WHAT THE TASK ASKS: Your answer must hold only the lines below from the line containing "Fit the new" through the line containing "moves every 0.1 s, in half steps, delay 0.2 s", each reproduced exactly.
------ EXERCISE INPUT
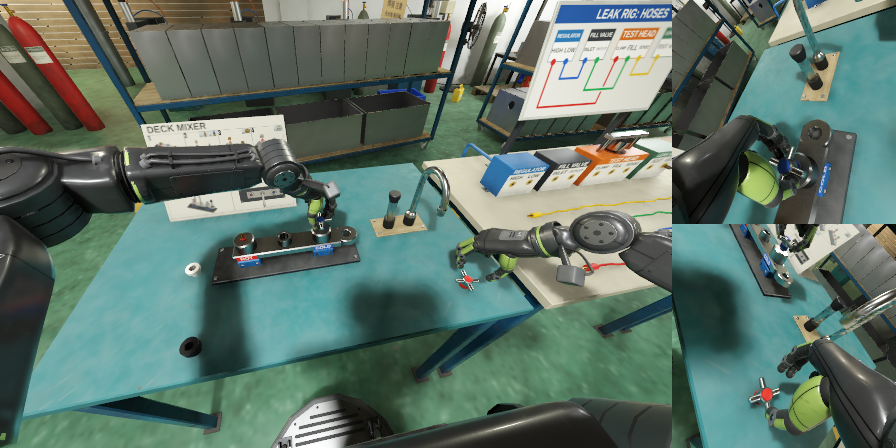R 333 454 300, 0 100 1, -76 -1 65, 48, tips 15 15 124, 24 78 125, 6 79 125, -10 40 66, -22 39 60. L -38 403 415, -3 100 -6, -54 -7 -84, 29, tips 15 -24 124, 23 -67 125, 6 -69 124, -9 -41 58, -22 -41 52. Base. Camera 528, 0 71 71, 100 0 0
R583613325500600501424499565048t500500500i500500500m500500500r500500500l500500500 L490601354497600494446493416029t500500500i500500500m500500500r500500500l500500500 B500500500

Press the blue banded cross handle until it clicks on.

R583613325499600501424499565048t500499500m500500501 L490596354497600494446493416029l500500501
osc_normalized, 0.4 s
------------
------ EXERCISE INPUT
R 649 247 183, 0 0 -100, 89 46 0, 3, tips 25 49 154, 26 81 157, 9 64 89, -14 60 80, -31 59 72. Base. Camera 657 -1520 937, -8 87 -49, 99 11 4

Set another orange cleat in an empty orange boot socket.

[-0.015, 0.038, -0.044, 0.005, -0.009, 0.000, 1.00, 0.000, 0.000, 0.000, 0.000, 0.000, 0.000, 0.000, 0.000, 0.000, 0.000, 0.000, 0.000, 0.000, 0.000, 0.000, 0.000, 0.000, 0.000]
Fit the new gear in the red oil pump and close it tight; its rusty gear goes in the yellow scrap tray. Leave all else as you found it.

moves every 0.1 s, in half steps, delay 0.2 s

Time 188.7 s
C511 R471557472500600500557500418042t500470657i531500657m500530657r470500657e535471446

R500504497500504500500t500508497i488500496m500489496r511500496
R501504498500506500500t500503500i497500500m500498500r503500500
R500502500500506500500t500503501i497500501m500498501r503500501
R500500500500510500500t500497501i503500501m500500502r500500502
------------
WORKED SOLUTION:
Fit the new gear in the red oil pump and close it tight; its rusty gear goes in the yellow scrap tray. Leave all else as you found it.

moves every 0.1 s, in half steps, delay 0.2 s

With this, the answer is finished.